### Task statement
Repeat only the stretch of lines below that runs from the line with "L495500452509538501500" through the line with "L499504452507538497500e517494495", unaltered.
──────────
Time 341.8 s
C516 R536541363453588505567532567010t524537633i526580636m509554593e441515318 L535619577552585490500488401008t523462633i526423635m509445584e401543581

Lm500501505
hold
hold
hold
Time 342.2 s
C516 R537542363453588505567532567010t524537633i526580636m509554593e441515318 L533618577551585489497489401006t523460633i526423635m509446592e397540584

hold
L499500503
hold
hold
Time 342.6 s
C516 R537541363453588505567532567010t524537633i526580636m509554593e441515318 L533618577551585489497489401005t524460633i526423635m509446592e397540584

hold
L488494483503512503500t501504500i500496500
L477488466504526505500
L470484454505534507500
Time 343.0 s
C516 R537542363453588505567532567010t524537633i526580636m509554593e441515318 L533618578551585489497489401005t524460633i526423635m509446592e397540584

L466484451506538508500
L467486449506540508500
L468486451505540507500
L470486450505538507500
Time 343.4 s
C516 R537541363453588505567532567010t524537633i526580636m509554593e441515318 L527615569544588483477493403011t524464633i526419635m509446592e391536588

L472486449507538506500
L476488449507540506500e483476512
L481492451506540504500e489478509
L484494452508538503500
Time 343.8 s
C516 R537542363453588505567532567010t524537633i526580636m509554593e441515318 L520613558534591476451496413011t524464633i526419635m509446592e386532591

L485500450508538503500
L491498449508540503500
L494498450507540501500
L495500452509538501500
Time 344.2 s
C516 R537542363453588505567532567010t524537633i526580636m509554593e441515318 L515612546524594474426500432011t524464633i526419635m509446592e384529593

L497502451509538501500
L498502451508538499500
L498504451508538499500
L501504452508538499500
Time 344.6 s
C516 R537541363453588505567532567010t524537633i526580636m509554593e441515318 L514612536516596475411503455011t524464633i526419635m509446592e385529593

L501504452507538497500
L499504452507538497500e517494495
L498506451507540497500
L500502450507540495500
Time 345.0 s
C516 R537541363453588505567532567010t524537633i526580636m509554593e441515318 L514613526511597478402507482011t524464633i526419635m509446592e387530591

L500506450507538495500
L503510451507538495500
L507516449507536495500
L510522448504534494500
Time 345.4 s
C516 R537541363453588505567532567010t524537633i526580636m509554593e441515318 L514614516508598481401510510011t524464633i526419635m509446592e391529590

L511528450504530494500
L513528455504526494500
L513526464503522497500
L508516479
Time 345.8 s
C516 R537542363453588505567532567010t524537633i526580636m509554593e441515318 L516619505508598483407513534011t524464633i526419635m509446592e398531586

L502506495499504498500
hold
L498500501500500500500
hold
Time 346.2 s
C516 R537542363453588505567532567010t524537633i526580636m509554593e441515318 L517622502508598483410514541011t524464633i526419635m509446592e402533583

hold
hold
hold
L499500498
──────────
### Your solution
L495500452509538501500
Time 344.2 s
C516 R537542363453588505567532567010t524537633i526580636m509554593e441515318 L515612546524594474426500432011t524464633i526419635m509446592e384529593

L497502451509538501500
L498502451508538499500
L498504451508538499500
L501504452508538499500
Time 344.6 s
C516 R537541363453588505567532567010t524537633i526580636m509554593e441515318 L514612536516596475411503455011t524464633i526419635m509446592e385529593

L501504452507538497500
L499504452507538497500e517494495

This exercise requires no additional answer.